I’ll spare you the Steely Dan joke (can’t find a fitting one right now) and jump right into the facts:

The U.S. 11th Circuit Court of Appeals in Atlanta heard arguments today in the trademark infringement case between sports artist Daniel Moore and the University of Alabama.  Alabama sued Moore in 2005 alleging that Moore’s paintings, which depict scenes from Alabama Crimson Tide football games, infringe on Alabama’s trademark rights.

In 2009, the lower court found that Moore’s paintings and prints did not infringe and were protected free speech but that other items — such as coffee mugs — were infringing.  Apparently, the parties were unhappy with the court’s “split the baby” approach, as they both appealed.
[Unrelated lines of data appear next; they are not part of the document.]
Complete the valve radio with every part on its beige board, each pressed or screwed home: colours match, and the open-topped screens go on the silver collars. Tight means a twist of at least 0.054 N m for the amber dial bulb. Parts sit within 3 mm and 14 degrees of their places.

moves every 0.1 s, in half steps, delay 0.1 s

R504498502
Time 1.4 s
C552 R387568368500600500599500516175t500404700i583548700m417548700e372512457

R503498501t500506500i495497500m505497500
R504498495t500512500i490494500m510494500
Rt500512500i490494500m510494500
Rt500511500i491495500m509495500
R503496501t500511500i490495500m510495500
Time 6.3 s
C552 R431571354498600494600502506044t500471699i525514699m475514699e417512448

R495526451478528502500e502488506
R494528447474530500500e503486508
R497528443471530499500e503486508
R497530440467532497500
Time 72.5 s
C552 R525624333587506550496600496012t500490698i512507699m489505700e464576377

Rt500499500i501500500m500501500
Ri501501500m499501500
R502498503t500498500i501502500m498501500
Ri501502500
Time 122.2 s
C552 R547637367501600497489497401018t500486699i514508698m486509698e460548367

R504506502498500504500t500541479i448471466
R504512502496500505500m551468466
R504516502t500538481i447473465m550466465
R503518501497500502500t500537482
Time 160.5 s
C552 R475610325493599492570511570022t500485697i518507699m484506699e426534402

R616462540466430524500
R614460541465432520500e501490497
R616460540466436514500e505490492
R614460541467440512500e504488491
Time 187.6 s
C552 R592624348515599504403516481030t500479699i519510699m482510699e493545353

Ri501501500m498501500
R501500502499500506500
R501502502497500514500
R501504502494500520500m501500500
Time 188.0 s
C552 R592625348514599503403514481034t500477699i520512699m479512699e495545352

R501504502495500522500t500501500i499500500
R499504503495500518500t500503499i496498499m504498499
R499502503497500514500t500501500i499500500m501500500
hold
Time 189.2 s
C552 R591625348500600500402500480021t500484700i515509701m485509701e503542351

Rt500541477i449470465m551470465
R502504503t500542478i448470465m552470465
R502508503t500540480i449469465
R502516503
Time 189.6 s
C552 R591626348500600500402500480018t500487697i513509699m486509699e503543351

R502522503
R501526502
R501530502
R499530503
I blog a lot about public relations concerns as they relate to trademark law, and although the mere fact of filing suit is often seen as bad PR, I did like the soundbite from university spokeswoman Deborah Lane.  From Businessweek:

Lane said the University of Alabama has licensing agreements with some 600 business owners and that supporters want to buy products “that benefit the university they love rather than an unlicensed competitor.

“The university asks that businesses — like (Moore’s) New Life Art — that profit from the university’s name and reputation pay a few cents in licensing fees out of each dollar they receive from the sale of merchandise bearing university trademarks,” she said. “These licensing fees fund academic scholarships for UA students.”

It will be interesting to see how this plays out.  There’s a lot at stake here not only for the parties, but also in terms of the precedent this will set for universities and artists.